Finally, on each delete, all indexes must once again be updated.

Now let's consider what that index count might look like. In practice, it's not that unusual to see an un-normalised SQL Server database table with 10 or so indexes.
If you defer to consultants such as Brent Ozar (of 'Microsoft Certified Master of SQL Server' fame), they'll tell you that you should aim for 5 indexes.

Of course, in our table with 70 columns, it's extraordinarily unlikely that we'll be able to satisfy all of the desirable data access paths with indexes. So a trade-off is made.
We can do one of two things:

1. We can employ more indexes. Each index has its associated cost when performing an insert / update / delete operation, as described above.

2. We can employ fewer indexes. We face lower cost when inserting / updating / deleting data. However it's more likely that a user will run a query with a predicate not easily satisfied by one of the existing indexes, and the DBMS will be forced to resort to a table scan (in physical terms, a clustered index scan).

---

So given the above, I'll contrast it with Derek's typical implementation and the characteristics as I see them.

Firstly, Derek's implementations are highly normalised. The tables in his models often comprise a primary key (natural key) and several attributes. Tables with fewer columns require far fewer indexes to satisfy the queries that you would perform on them.

In fact, he often mentions that his databases contain no null values. This is due to him modelling optional attributes in their own tables. That is, a table that he migrates the key of the parent table into plus that one additional optional attribute. This table, comprising a key and one attribute, is in 6NF.

Suppose you have a 'Person' table with a nullable 'MiddleName' column. And suppose in practice that this table contains a million rows, but only 10% of Person records contain a non-null value for MiddleName.

When modelled as a single table with nullable column, there are 900,000 records with a null value.

Derek would likely model the relationship like this:
Person -> { PersonKey, Attribute1, ..., AttributeN }
PersonMiddleName -> { PersonKey, MiddleName }

Person would contain 1 million rows that do not comprise a 30 to 50 character MiddleName column. In SQL Server, each nullable column has 2 bytes of bookkeeping information when the column is null. These must be processed for every select query executed on the table.

PersonMiddleName would contain 100,000 records. You'd only ever query these records when you specifically require a Person's MiddleName, so they don't impose a cost when querying the Person table.
The PersonMiddleName table would also only require a single index to support those queries, that index being the clustered index.

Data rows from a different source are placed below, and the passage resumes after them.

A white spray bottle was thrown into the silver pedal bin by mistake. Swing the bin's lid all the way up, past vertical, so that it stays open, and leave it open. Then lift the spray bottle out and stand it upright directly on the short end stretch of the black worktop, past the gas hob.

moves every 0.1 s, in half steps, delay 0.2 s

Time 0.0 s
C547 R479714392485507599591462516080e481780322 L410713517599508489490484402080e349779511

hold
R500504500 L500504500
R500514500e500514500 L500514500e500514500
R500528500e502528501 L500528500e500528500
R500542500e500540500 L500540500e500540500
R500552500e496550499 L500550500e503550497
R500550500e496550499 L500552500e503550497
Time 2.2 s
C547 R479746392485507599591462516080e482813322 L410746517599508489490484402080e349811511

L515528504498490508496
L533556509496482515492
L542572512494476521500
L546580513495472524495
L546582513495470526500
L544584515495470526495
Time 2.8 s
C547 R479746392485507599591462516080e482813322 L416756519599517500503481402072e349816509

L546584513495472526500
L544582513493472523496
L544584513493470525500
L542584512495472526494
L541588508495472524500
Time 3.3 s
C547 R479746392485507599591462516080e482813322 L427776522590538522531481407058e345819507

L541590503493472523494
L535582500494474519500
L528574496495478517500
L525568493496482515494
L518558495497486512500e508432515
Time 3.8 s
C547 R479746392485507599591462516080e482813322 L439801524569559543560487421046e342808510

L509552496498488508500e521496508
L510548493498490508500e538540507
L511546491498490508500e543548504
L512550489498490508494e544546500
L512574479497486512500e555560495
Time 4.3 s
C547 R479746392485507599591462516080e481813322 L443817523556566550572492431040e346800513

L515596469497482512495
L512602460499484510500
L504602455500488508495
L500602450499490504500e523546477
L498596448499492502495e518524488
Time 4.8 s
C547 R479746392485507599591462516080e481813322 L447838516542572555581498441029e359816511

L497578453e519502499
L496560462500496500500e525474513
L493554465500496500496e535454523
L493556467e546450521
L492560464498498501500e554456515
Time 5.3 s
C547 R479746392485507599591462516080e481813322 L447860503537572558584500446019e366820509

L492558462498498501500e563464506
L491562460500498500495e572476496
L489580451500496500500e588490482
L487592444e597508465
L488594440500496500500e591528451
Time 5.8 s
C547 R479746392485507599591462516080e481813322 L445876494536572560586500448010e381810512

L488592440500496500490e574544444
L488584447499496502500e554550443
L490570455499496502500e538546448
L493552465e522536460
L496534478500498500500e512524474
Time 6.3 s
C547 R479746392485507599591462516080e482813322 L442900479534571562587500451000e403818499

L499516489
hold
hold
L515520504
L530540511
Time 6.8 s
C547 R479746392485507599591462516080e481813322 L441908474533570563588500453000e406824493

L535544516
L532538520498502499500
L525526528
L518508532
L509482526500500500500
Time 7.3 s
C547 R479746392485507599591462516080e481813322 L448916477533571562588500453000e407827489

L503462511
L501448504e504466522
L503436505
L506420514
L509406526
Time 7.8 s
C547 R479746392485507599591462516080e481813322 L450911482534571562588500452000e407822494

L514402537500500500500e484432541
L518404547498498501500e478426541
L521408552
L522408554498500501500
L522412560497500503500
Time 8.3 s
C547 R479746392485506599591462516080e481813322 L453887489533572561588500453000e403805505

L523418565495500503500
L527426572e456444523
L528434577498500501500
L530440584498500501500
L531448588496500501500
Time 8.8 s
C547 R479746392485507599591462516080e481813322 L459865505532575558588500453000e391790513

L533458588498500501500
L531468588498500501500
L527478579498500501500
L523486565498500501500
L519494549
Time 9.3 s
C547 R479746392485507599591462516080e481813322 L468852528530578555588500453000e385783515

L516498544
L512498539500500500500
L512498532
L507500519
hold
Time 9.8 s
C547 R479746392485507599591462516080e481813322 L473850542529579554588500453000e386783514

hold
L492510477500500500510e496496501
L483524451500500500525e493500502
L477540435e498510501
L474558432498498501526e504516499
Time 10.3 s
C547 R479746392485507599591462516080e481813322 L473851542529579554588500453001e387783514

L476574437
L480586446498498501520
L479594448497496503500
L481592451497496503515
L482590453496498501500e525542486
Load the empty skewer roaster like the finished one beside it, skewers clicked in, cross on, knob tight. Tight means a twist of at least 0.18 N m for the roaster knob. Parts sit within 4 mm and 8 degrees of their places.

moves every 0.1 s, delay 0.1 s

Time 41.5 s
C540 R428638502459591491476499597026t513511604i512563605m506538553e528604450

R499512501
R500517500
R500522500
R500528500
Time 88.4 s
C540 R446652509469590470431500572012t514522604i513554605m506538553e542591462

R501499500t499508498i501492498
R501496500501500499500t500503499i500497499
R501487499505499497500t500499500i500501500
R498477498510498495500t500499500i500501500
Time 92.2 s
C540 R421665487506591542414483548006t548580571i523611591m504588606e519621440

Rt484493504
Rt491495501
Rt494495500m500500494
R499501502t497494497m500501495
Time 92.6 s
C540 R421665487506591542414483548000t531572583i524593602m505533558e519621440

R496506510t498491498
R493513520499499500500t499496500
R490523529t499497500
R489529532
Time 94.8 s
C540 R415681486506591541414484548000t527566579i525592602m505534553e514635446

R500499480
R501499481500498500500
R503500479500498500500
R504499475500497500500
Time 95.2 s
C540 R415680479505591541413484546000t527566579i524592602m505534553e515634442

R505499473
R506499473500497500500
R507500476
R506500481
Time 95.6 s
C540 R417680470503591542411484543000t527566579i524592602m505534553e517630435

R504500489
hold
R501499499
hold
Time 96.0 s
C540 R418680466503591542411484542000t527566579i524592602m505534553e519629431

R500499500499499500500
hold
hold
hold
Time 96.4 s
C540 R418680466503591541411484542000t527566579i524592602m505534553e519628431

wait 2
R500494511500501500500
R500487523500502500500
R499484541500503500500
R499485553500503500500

If we scale this idea up to hundreds or even thousands of nullable columns across a database then they impose a significant cost. In practice, a million records is not a lot. I used 'million' to avoid any ambiguity with 'billion' (which depends on the locale that a discussion participant resides in)..

---

Secondly, and perhaps most importantly, MVCC produces a great deal of litter. Old versions of a row are retained in pages. In my example above there are 14 rows per page. This is already very low density because each row requires so much space.

However those 14 rows might additionally include former versions of a logically equivalent row (that is, former versions of some row for a given key).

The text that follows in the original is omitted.